I have hubbards a comercial hybrid,mainly bread for meat but I have found the hens to be very good layers.I also keep Indian Game, copper blue and a black marran,orpingtons,plymoth rock light sussex and others.

Graham.
 
Hi Graham. We have Blue and Gold Laced Wyandottes, Buff Orpingtons (good laying strain) and Black Transylvanian Naked Necks which have just arrived. That's more than enough for us. Best layers we have are Brown English Leghorn Bantams.
 
My LF Barnebars are utility birds as are my welbars (in spite of being only bantam size!) I know the latter is not dual purpose, but excellent egg layers non the less. (going to market the bantam boys as " pensioner sized chicken meal" :lol: ) and before anyone thinks I'm being ageist - I'm a pensioner myself!

Am thinking of entering Barnie and his ladies in the Utility Class at the next show I go to!
 
I keep English Cuckoo Marans which I find a really good dual purpose utility bird.

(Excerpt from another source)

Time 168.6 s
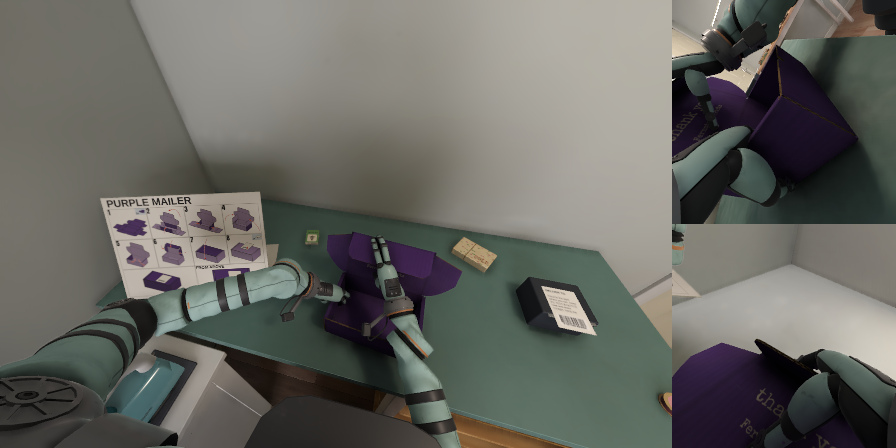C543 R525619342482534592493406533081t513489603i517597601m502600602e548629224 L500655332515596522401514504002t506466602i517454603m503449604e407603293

They lay a good quantity of eggs (for a heavy traditional breed) and the eggs sell for premium prices, even one or two in a box increases selling price. The surplus males and older layers can be used for meat both reaching a good size, and the meat is high quality, and has very little fat. All round good garden or barnyard fowl. :D
 
Utility fowl: Egg laying, meat and dual purpose categories. Utility = useful and there are becoming less and less useful pure breed hens due to indiscriminate mating. Too many people can't tell you whether they've got the utility strain of a breed and there is a lot of crossing of show and utility which greatly reduces the utility value of the offspring.
Orpingtons which were once a fine old utility breed have been bred for size, shape and fluff for so long that their utility value has been lost.
The only Wyandottes that remain under the utility banner are the utility Whites.
Other utility strains exist in:
Leghorns, White, Brown and Black
Sussex, Light, Buff and White
RIR
Cream Legbar
Marans, Copper Tone and French
Barred Plymoth Rock
Welsummer, Standard and Silver Duckwing
Araucana
There is even a utility strain of Ancona Bantams.
Some of the Rare Breeds had a fine utility history but the rarer a breed becomes, loss of stamina, loss of a large gene pool makes the utility value very poor in most cases. Eventually the breed is kept purely for it's rarity value.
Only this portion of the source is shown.